AdaCamp was a series of unconferences organized by the Ada Initiative. AdaCamp was the only conference that focused on women's participation in open technology and culture, including the development of free and open source software and contributions to projects like Wikipedia. AdaCamps were among the projects and resources the Ada Initiative provided to make workplaces more friendly for women.

AdaCamps were held in Melbourne (January 2012), Washington, D.C. (July 2012), San Francisco (June 2013), Portland (June 2014), Berlin (October 2014), Bangalore (November 2015), and Montreal (April 2015). One hundred women from 10 countries participated at the July 2012 event, and it was larger than the initial Melbourne AdaCamp.

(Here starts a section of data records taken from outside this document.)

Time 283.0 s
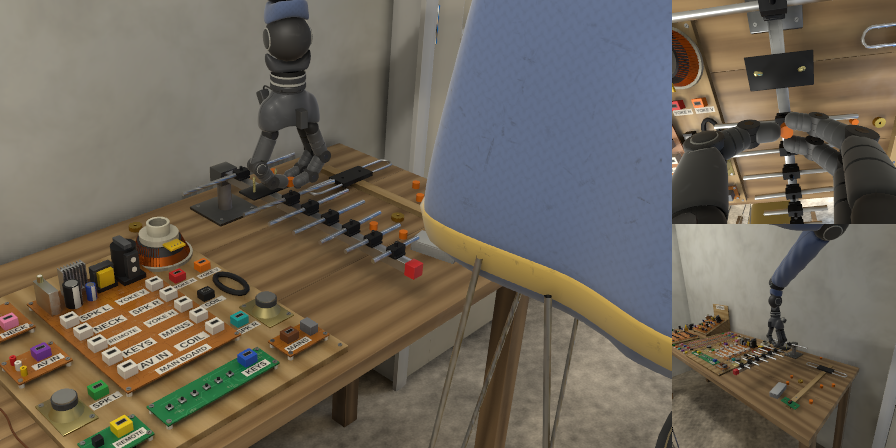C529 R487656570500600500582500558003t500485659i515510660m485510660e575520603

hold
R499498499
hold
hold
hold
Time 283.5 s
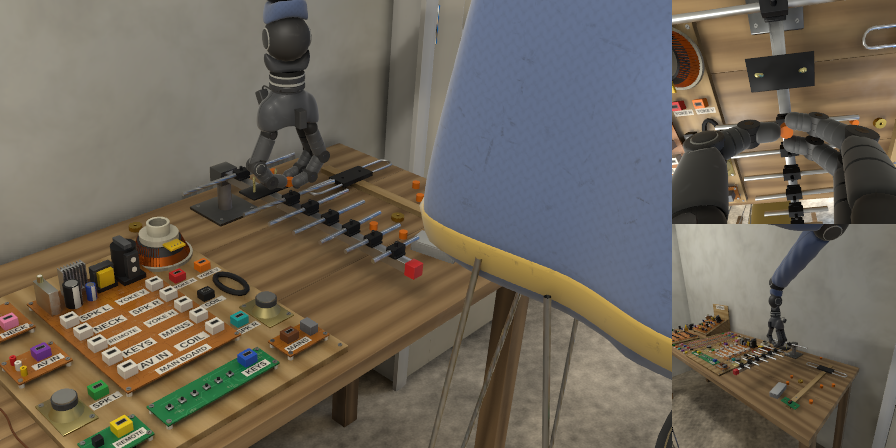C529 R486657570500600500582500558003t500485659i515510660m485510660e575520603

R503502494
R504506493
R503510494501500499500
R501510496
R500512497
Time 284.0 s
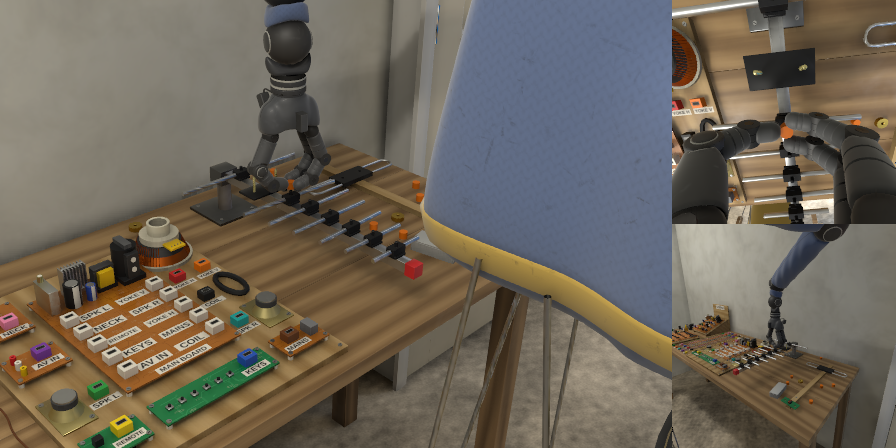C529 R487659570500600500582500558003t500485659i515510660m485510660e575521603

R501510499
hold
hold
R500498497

Co-founder Valerie Aurora said that the reasons for AdaCamp included "to make progress quickly on difficult problems, to share knowledge, and to network with each other." As an unconference, attendees lead sessions on subjects that they chose. Along with women interested in open source software, attendees could include women interested in open access, open education, hackerspaces, digital liberties activism, wiki culture, and other topics.

In June 2015, Ada Initiative organizers announced the end of AdaCamp and an upcoming open source "AdaCamp Toolkit", a series of planning documents meant to outline how to run an event like AdaCamp.